Hal stared at the ceiling. “Batman.”
Bruce was already at the door.
“No,” Hal snapped. “Don’t you walk away. Fix your kids.”
Batman paused.
Then, very quietly, he said, “They were like this when I found them.”
And left.
Hal spent twenty-four minutes searching the Watchtower.
He found three fake rings, two rubber ducks wearing tiny domino masks, and one sticky note inside the monitor room that said, “Warmer.”
The actual ring was in his jacket pocket the entire time.
He discovered this only after Tim appeared behind him in the hallway and said, “You should really check your possessions more often.”
Hal made a sound that was almost heroic and almost a scream.
Tim vanished around a corner.
Hal ran after him.
There was no one there.
Only shadows.
Hal stood in the empty corridor, breathing hard.
“Absolutely not,” he said to the hallway. “Nope. I refuse. Batman multiplying is against nature.”
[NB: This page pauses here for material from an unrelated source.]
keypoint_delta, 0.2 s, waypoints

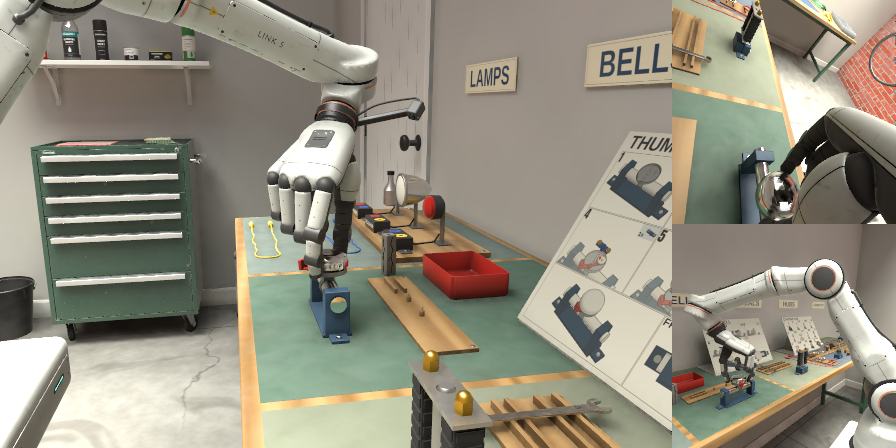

The second target was Barry.
Barry liked kids. Barry was great with kids. He was fun. He was approachable. He had snacks in every pocket and had once let a group of schoolchildren cover his Flash suit in glitter stickers during a museum tour.
So when Dick Grayson found him in the Watchtower kitchen, Barry relaxed.
“Hey,” Barry said, smiling. “You’re Dick, right?”
Dick smiled back. “That’s me.”
“You doing okay? I know that meeting was probably weird.”
“It was a little weird,” Dick admitted. “But mostly we’re used to it.”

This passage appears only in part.